Here, we see libc mapped as follows, for PID 2003

mukund@mukund-desktop:~$ pmap 2003 | grep libc
00007f9277d1d000   1772K r-x-- libc-2.19.so
00007f9277ed8000   2044K ----- libc-2.19.so
00007f92780d7000     16K r---- libc-2.19.so
00007f92780db000      8K rw--- libc-2.19.so


For PID 2205, we see the same libc mapped as follows:-

mukund@mukund-desktop:~$ pmap 2205 | grep libc
00007f30c6580000   1772K r-x-- libc-2.19.so
00007f30c673b000   2044K ----- libc-2.19.so
00007f30c693a000     16K r---- libc-2.19.so
00007f30c693e000      8K rw--- libc-2.19.so


So, we can see that there is only one physical copy of the file, however mapped into the virtual address space of two different processes. However, top counts this as two separate 'RES' memory.
This script can be used to determine a pretty accurate picture of the actual physical memory being used.

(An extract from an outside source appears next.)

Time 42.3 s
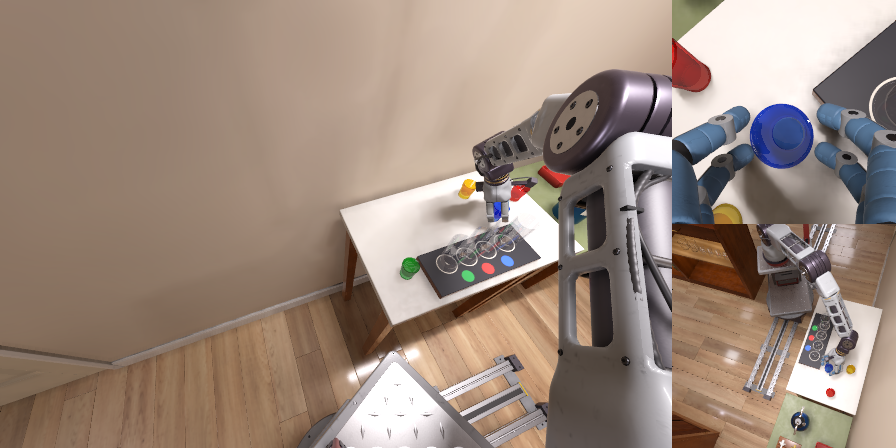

6. cat /proc/<PID>/smaps:- This command can be used to find the clean, dirty pages per process.

7.  cat /proc/meminfo: This can be used to find the total memory related information in the system. This below command can be used to find inactive and dirty pages.

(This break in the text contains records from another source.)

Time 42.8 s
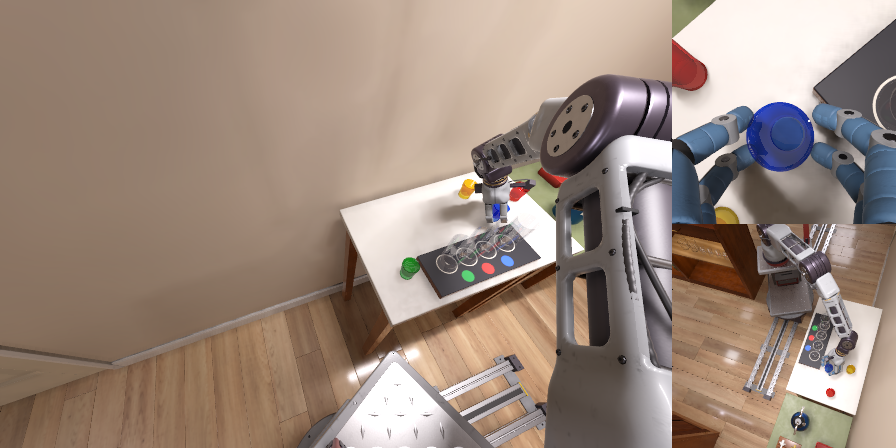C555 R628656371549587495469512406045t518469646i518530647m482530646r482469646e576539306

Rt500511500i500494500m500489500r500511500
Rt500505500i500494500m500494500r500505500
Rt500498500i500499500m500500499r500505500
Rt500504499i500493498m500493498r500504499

mukund@mukund-desktop:~/Desktop$ cat /proc/meminfo | egrep -i "inactive|dirty"
Inactive:         725508 kB
Inactive(anon):    16384 kB
Inactive(file):   709124 kB
Dirty:                88 kB


The anonymous memory is the memory not mapped onto files, like the heap or the stack memory. This memory can only be moved to the swap space to page out.

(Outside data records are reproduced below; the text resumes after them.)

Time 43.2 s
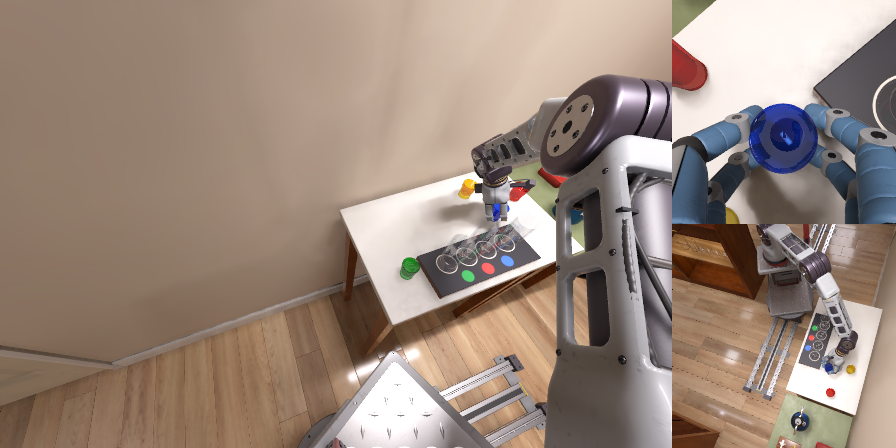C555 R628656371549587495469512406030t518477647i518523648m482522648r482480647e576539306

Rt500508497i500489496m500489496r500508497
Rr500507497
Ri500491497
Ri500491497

8. min_free is the amount of memory after which the kernel(kswapd0 therad) starts seeing OOM and starts freeing memory.

mukund@mukund-desktop:~/Desktop$ ps -aux|grep swap
root        52  0.0  0.0      0     0 ?        S    Jul06   0:00 [kswapd0]


mukund@mukund-desktop:~/Desktop$ sudo sysctl -a | grep -i min_free
sysctl: reading key "net.ipv6.conf.all.stable_secret"
sysctl: reading key "net.ipv6.conf.default.stable_secret"
sysctl: reading key "net.ipv6.conf.eth0.stable_secret"
sysctl: reading key "net.ipv6.conf.lo.stable_secret"
vm.min_free_kbytes = 11350


9. sysq-trigger:- This is an interesting command to do special requests to the Linux kernel. The documentation can be found here.

Example:-

echo f > sysrq-trigger

This triggers the OOM killer.

10. lscpu:- This is a nice utility to get great information about your CPU.


mukund@mukund-desktop:~/Desktop$ lscpu
Architecture:          x86_64
CPU op-mode(s):        32-bit, 64-bit
Byte Order:            Little Endian
CPU(s):                4
On-line CPU(s) list:   0-3
Thread(s) per core:    1
Core(s) per socket:    4
Socket(s):             1
NUMA node(s):          1
Vendor ID:             GenuineIntel
CPU family:            6
Model:                 42
Stepping:              7
CPU MHz:               2964.828
BogoMIPS:              5587.24
Virtualization:        VT-x
L1d cache:             32K
L1i cache:             32K
L2 cache:              256K
L3 cache:              6144K
NUMA node0 CPU(s):     0-3



11.ps -o min_flt,maj_flt <pid>: This command can be used to find the major and minor page faults of a process.